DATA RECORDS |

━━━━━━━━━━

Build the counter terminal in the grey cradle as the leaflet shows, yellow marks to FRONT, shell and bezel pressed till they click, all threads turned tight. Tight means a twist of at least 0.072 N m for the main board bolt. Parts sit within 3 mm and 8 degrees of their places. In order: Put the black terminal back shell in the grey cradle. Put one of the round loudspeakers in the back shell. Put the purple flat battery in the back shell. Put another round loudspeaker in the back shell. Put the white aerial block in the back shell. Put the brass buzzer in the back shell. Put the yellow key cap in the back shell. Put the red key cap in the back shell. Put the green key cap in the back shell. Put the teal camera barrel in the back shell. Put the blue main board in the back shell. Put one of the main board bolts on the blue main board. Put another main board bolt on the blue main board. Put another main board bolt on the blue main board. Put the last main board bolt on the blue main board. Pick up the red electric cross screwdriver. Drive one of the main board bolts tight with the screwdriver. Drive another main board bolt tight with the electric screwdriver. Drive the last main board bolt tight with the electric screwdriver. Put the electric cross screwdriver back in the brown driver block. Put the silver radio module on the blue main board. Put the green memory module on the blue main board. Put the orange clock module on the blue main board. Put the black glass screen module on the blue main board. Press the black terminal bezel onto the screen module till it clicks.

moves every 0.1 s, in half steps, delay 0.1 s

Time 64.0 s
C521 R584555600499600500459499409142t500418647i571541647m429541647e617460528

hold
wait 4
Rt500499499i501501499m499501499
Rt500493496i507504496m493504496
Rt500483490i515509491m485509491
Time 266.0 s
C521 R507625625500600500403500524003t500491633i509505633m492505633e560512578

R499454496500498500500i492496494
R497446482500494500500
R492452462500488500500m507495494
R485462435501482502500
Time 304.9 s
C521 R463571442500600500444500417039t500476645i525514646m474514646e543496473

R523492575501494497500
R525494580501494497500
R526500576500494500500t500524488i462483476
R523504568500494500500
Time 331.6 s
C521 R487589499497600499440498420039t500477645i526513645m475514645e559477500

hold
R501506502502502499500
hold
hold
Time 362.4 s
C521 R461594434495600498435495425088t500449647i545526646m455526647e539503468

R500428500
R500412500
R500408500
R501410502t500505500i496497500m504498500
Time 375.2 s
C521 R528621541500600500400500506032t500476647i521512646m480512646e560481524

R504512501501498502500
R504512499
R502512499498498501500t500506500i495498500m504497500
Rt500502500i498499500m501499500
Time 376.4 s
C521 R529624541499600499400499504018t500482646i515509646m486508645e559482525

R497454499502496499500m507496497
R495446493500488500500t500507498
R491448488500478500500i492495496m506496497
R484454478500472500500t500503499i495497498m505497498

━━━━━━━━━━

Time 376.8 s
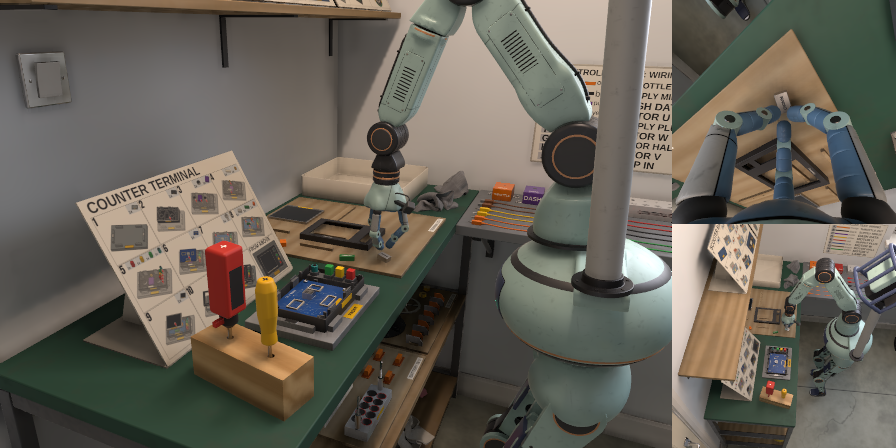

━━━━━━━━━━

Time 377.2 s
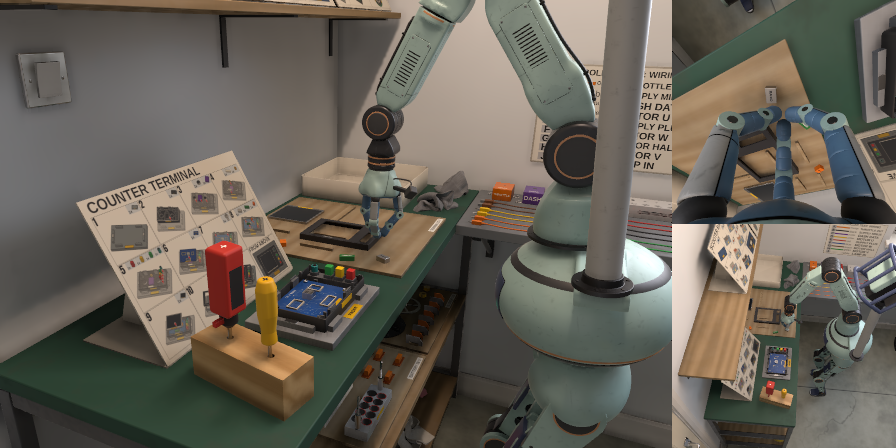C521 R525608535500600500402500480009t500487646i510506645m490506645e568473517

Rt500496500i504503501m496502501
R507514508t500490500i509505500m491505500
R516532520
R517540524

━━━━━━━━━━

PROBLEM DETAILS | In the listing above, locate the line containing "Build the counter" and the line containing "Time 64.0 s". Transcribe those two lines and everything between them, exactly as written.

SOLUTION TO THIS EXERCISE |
Build the counter terminal in the grey cradle as the leaflet shows, yellow marks to FRONT, shell and bezel pressed till they click, all threads turned tight. Tight means a twist of at least 0.072 N m for the main board bolt. Parts sit within 3 mm and 8 degrees of their places. In order: Put the black terminal back shell in the grey cradle. Put one of the round loudspeakers in the back shell. Put the purple flat battery in the back shell. Put another round loudspeaker in the back shell. Put the white aerial block in the back shell. Put the brass buzzer in the back shell. Put the yellow key cap in the back shell. Put the red key cap in the back shell. Put the green key cap in the back shell. Put the teal camera barrel in the back shell. Put the blue main board in the back shell. Put one of the main board bolts on the blue main board. Put another main board bolt on the blue main board. Put another main board bolt on the blue main board. Put the last main board bolt on the blue main board. Pick up the red electric cross screwdriver. Drive one of the main board bolts tight with the screwdriver. Drive another main board bolt tight with the electric screwdriver. Drive the last main board bolt tight with the electric screwdriver. Put the electric cross screwdriver back in the brown driver block. Put the silver radio module on the blue main board. Put the green memory module on the blue main board. Put the orange clock module on the blue main board. Put the black glass screen module on the blue main board. Press the black terminal bezel onto the screen module till it clicks.

moves every 0.1 s, in half steps, delay 0.1 s

Time 64.0 s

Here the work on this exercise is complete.